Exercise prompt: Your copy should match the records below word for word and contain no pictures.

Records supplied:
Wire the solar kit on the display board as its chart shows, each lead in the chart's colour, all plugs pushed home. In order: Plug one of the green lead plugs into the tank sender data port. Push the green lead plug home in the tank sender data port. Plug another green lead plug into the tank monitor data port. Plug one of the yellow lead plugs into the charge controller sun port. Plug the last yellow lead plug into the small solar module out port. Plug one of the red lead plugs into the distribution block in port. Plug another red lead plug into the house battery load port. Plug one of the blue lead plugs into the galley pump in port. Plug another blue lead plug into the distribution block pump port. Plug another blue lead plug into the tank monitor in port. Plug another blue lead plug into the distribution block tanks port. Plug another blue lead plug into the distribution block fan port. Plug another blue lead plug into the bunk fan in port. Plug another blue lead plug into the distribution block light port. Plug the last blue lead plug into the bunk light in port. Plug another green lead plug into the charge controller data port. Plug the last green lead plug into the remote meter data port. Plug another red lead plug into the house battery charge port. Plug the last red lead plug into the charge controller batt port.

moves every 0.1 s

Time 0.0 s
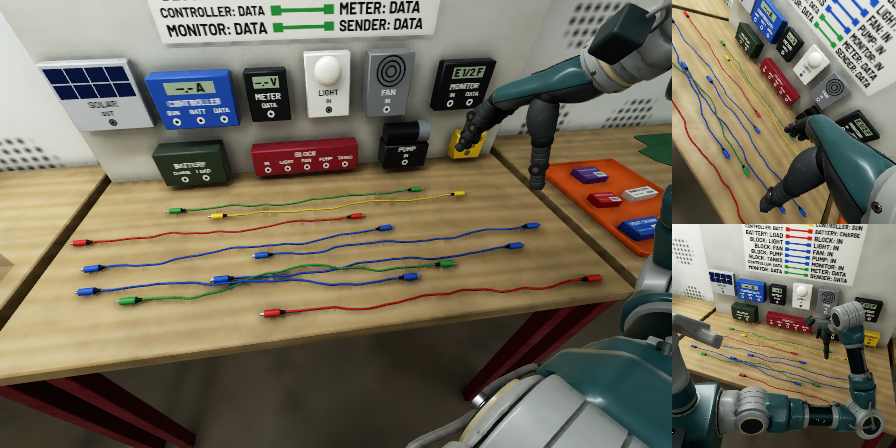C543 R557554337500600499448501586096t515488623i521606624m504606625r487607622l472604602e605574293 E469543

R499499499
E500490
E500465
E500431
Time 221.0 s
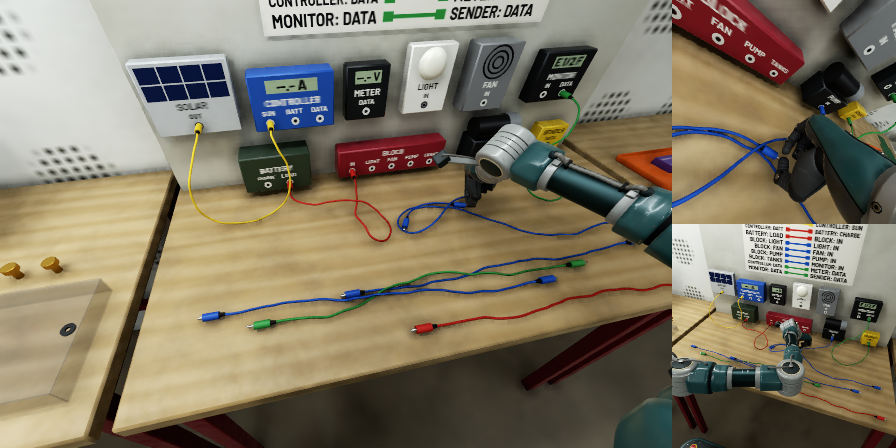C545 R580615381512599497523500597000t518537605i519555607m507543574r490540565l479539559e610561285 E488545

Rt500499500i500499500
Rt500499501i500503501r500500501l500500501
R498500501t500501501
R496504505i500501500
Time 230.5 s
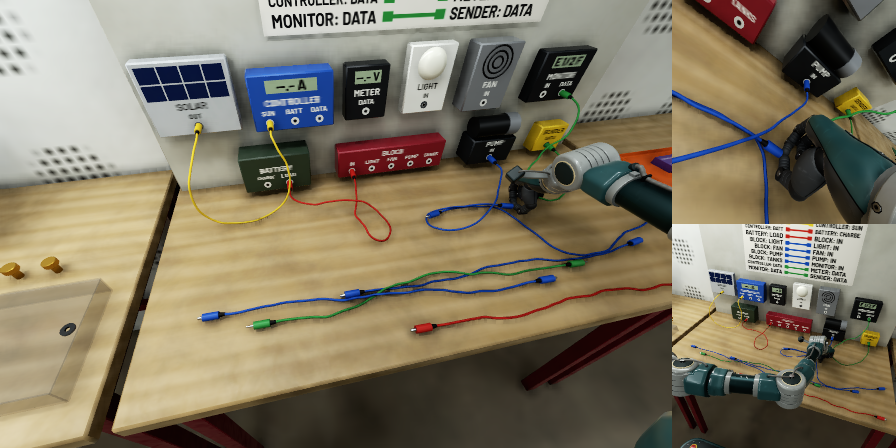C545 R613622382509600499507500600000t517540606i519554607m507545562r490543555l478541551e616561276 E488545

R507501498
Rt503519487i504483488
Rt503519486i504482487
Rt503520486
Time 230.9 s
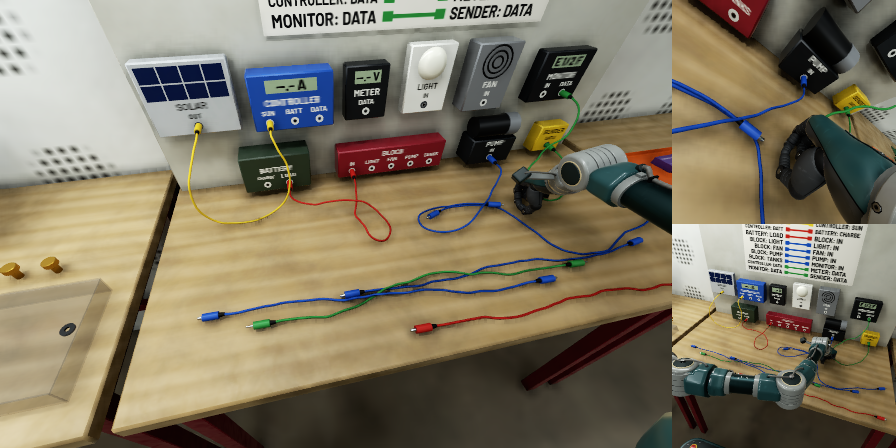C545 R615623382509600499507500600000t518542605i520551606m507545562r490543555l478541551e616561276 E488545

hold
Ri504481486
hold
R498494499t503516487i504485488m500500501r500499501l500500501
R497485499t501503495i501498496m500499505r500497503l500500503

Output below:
Wire the solar kit on the display board as its chart shows, each lead in the chart's colour, all plugs pushed home. In order: Plug one of the green lead plugs into the tank sender data port. Push the green lead plug home in the tank sender data port. Plug another green lead plug into the tank monitor data port. Plug one of the yellow lead plugs into the charge controller sun port. Plug the last yellow lead plug into the small solar module out port. Plug one of the red lead plugs into the distribution block in port. Plug another red lead plug into the house battery load port. Plug one of the blue lead plugs into the galley pump in port. Plug another blue lead plug into the distribution block pump port. Plug another blue lead plug into the tank monitor in port. Plug another blue lead plug into the distribution block tanks port. Plug another blue lead plug into the distribution block fan port. Plug another blue lead plug into the bunk fan in port. Plug another blue lead plug into the distribution block light port. Plug the last blue lead plug into the bunk light in port. Plug another green lead plug into the charge controller data port. Plug the last green lead plug into the remote meter data port. Plug another red lead plug into the house battery charge port. Plug the last red lead plug into the charge controller batt port.

moves every 0.1 s

Time 0.0 s
C543 R557554337500600499448501586096t515488623i521606624m504606625r487607622l472604602e605574293 E469543

R499499499
E500490
E500465
E500431
Time 221.0 s
C545 R580615381512599497523500597000t518537605i519555607m507543574r490540565l479539559e610561285 E488545

Rt500499500i500499500
Rt500499501i500503501r500500501l500500501
R498500501t500501501
R496504505i500501500
Time 230.5 s
C545 R613622382509600499507500600000t517540606i519554607m507545562r490543555l478541551e616561276 E488545

R507501498
Rt503519487i504483488
Rt503519486i504482487
Rt503520486
Time 230.9 s
C545 R615623382509600499507500600000t518542605i520551606m507545562r490543555l478541551e616561276 E488545

hold
Ri504481486
hold
R498494499t503516487i504485488m500500501r500499501l500500501
R497485499t501503495i501498496m500499505r500497503l500500503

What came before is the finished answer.